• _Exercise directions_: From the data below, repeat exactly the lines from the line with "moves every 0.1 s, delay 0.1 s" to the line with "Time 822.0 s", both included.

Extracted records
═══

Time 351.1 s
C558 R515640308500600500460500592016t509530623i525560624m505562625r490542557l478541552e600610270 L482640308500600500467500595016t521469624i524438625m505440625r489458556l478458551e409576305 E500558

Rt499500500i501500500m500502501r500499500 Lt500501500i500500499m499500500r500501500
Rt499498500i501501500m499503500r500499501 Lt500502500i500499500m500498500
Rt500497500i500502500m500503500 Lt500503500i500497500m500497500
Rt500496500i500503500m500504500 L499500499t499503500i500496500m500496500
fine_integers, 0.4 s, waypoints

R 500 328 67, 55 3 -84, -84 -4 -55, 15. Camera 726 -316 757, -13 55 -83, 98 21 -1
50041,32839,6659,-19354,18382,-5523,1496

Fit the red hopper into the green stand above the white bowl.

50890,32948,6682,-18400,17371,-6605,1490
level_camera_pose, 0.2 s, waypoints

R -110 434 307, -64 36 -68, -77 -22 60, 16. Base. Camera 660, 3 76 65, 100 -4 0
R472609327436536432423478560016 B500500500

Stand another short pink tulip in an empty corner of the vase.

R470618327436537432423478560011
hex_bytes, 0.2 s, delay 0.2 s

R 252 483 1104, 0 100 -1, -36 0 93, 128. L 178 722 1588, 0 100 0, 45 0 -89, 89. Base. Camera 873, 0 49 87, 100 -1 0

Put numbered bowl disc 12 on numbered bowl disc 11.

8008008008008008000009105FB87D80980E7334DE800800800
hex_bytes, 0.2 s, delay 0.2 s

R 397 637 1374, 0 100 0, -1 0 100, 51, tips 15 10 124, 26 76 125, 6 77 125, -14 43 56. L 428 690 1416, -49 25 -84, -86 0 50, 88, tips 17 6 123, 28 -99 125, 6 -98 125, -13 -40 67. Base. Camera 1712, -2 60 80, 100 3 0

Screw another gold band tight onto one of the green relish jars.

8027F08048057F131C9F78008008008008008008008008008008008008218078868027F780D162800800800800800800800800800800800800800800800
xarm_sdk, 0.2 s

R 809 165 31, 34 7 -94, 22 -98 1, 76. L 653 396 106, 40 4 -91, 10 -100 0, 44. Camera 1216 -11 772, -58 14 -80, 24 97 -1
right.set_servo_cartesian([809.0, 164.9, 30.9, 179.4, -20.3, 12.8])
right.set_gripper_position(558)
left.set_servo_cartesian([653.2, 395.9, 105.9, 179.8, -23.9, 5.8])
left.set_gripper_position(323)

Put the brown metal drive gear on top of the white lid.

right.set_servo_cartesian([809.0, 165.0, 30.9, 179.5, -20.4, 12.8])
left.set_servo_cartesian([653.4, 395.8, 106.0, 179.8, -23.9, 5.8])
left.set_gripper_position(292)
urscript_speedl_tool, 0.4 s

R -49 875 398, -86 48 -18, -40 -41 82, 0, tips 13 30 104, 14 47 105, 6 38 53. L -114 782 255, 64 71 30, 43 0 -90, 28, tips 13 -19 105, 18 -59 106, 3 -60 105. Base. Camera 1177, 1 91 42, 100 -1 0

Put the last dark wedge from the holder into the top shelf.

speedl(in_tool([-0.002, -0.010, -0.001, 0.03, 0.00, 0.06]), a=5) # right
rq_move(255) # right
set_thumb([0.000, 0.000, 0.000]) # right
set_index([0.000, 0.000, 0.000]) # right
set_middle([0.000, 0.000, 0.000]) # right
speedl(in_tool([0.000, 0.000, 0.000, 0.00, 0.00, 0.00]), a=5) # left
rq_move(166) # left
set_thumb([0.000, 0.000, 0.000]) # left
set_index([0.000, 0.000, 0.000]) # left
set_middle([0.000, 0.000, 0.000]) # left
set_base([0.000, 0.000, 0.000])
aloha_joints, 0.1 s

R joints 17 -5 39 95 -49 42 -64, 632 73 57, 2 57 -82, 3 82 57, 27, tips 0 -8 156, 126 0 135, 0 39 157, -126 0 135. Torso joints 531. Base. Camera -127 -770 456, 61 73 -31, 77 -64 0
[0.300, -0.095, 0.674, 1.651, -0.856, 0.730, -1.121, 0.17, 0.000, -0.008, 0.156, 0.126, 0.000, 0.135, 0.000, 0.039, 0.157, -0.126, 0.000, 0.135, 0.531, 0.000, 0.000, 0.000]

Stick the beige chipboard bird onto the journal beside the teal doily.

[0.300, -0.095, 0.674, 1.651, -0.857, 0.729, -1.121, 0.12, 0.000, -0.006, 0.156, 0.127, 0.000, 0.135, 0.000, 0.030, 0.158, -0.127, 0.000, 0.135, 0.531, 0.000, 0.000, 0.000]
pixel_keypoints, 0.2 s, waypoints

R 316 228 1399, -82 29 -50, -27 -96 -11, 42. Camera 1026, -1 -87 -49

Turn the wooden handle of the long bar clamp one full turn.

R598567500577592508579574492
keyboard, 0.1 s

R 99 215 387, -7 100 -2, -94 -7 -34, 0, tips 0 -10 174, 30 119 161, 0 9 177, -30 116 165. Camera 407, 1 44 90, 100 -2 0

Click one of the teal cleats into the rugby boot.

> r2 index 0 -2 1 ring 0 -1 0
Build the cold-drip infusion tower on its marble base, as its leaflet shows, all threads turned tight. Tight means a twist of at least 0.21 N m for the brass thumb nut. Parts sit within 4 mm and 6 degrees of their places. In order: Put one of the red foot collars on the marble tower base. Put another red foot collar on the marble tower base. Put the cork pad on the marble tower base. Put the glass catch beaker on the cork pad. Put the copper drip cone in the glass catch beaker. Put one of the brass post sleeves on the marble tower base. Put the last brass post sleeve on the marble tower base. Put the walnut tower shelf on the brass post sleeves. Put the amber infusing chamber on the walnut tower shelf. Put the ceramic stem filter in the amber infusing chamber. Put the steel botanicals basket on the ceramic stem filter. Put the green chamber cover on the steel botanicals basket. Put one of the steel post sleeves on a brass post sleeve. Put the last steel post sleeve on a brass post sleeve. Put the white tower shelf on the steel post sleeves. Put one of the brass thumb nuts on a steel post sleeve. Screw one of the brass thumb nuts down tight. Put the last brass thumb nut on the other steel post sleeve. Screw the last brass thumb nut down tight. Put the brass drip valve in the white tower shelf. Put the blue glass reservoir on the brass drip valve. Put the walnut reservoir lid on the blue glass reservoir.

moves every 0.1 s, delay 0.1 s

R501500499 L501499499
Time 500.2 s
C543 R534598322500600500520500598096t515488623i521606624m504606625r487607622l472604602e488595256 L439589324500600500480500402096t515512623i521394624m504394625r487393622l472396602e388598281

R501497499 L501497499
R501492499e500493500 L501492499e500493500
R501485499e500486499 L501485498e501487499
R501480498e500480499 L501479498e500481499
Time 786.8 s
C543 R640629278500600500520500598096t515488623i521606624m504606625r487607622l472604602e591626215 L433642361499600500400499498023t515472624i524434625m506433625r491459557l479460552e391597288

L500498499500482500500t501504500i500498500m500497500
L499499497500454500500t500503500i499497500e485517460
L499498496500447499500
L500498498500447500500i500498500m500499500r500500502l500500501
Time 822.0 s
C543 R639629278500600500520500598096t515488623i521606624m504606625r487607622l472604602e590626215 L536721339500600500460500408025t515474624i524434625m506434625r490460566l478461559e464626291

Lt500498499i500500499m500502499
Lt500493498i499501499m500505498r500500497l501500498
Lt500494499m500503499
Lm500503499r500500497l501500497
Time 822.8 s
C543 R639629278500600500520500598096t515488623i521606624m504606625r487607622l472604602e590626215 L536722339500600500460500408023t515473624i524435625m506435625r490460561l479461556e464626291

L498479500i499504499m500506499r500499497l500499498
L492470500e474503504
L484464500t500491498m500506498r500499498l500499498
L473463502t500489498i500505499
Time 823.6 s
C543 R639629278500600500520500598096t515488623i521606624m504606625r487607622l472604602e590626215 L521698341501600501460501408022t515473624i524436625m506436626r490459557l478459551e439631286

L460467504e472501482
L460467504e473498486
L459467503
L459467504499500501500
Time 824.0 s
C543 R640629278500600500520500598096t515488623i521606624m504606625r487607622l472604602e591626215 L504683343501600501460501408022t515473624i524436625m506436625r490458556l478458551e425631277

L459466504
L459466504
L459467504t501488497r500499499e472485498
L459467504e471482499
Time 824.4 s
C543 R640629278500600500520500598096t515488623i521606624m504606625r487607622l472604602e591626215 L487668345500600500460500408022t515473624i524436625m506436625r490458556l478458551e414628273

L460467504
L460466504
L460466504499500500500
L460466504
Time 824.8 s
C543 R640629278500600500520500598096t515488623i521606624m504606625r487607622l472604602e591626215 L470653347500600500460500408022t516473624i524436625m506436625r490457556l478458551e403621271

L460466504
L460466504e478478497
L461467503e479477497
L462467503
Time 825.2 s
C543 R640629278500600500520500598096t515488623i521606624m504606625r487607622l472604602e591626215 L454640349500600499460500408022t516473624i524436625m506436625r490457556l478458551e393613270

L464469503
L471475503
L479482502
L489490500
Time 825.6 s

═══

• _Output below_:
moves every 0.1 s, delay 0.1 s

R501500499 L501499499
Time 500.2 s
C543 R534598322500600500520500598096t515488623i521606624m504606625r487607622l472604602e488595256 L439589324500600500480500402096t515512623i521394624m504394625r487393622l472396602e388598281

R501497499 L501497499
R501492499e500493500 L501492499e500493500
R501485499e500486499 L501485498e501487499
R501480498e500480499 L501479498e500481499
Time 786.8 s
C543 R640629278500600500520500598096t515488623i521606624m504606625r487607622l472604602e591626215 L433642361499600500400499498023t515472624i524434625m506433625r491459557l479460552e391597288

L500498499500482500500t501504500i500498500m500497500
L499499497500454500500t500503500i499497500e485517460
L499498496500447499500
L500498498500447500500i500498500m500499500r500500502l500500501
Time 822.0 s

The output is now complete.